Agricultural Labor Relations Bd. v. Superior Court
Decision Date | 04 March 1976 |
Docket Number | S.F. 23349 |
Citation | 16 Cal.3d 392,128 Cal.Rptr. 183,546 P.2d 687 |
Court | California Supreme Court |
Parties | , 546 P.2d 687, 91 L.R.R.M. (BNA) 2657, 78 Lab.Cas. P 53,800 AGRICULTURAL LABOR RELATIONS BOARD et al., Petitioners, v. The SUPERIOR COURT OF TULARE COUNTY et al., Respondents; PANDOL & SONS et al., Real Parties in Interest. |
Walter L. Kintz, Jerrold C. Schaefer, Byron S. Georgiou, Salinas, Ruth Friedman, Woodland Hills, Ronald Greenberg, Maurice Jourdane, Ellen Lake, San Francisco, Alberto Saldamando, Pacoima, and Gustin L. Reichbach, San Francisco, for petitioners.
Dennis M. Perluss, Sacramento, Mark D. Rosenbaum, Beverly Hills, Fred Okrand, Daniel C. Lavery, Jill Jakes and Mary Ellen Gale, Los Angeles, as amici curiae on behalf of petitioners.
No appearance for respondents.
Seyfarth, Shaw, Fairweather & Geraldson, Joseph Herman, Michael J. Machan, Los Angeles, Thomas, Snell, Jamison, Russell, Williamson & Asperger, Jay V. Jory, Fresno, Littler, Mendelson & Fastiff, J. Richard Thesing, George J. Tichy, II, Jordan L. Bloom, Nancy L. Ober and Gary P. Scholick, San Francisco, for real parties in interest.
Jay W. Powell, Dist.
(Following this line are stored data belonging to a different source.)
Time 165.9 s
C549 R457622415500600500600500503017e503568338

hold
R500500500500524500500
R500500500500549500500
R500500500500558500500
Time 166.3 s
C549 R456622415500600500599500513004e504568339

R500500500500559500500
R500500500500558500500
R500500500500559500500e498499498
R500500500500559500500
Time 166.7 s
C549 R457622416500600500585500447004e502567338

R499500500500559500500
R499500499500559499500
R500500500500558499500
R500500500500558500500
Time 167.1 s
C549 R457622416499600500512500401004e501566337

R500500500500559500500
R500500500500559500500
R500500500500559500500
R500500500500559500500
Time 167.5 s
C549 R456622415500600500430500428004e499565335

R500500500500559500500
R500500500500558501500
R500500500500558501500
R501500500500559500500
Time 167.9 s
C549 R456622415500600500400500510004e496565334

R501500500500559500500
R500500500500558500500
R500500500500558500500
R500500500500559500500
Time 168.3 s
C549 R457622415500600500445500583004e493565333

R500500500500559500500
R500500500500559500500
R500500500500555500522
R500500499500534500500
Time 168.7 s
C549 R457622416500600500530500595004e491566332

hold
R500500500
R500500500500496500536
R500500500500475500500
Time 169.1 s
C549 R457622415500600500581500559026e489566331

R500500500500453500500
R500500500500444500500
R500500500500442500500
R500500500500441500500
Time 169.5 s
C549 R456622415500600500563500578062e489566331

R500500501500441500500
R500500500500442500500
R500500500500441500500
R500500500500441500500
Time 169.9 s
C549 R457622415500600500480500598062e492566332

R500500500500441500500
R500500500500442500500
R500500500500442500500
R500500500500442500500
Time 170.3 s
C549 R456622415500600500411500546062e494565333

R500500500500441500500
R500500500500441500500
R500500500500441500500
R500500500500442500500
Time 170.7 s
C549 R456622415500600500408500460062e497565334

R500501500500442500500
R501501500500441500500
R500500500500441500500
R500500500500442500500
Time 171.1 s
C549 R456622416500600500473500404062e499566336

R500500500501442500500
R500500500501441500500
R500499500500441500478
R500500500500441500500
Atty., Tulare, as amicus curiae.
The state Agricultural Labor Relations Board (ALRB) petitions for an original writ of mandate to compel respondent Superior Courts of Tulare and Fresno Counties to vacate various orders enjoining enforcement of an administrative regulation which permits qualified access to agricultural property by farm labor organizers. We have concluded that the regulation is valid and the board is entitled to the relief requested.
On August 28, 1975, the Agricultural Labor Relations Act (ALRA) (Lab.Code, § 1140 et seq.) went into effect. The preamble to the act recites in part that (Stats.1975, Third Ex.Sess., ch. 1, § 1, No. 3 West's Cal.Legis.Service, p. 304.)
To achieve this goal, the act declares the right of agricultural employees to organize themselves into unions and to engage in collective bargaining, free from intimidation by either employers or union representatives. Thus new section 1140.2 of the Labor Code states 'the policy of the State of California' to be 1
Remaining provisions of the act implement this legislative intent in two principal ways. First, chapter 4 characterizes a variety of acts by employers or unions as unfair labor practices. In particular, it is declared to be an unfair labor practice for employers to interfere in any way with the goal of self-organization by farm workers, to favor any union over another, to discriminate against any worker for asserting his rights under the statute, or to refuse to bargain in good faith with the certified representative union. (Lab.Code, § 1153.) 2
Secondly, chapter 5 sets forth elaborate provisions for elections by secret ballot to determine the representative union for collective bargaining purposes. 'Recognizing that agriculture is a seasonal occupation for a majority of agricultural employees' (§ 1156.4), the act authorizes such elections only during peak harvest seasons. An election will be held when a union obtains the signatures of the majority of the workers on a ranch; if a second union obtains the signatures of 20 percent of the same work force, it will also be placed on the ballot. The ballots are printed in English, Spanish, and any other language requested. Once authorized, an election is quickly held: within 48 hours in case of a strike, and within 7 days in other cases. Within five days thereafter any person may challenge the propriety of the election or its results. (§ 1156.3.)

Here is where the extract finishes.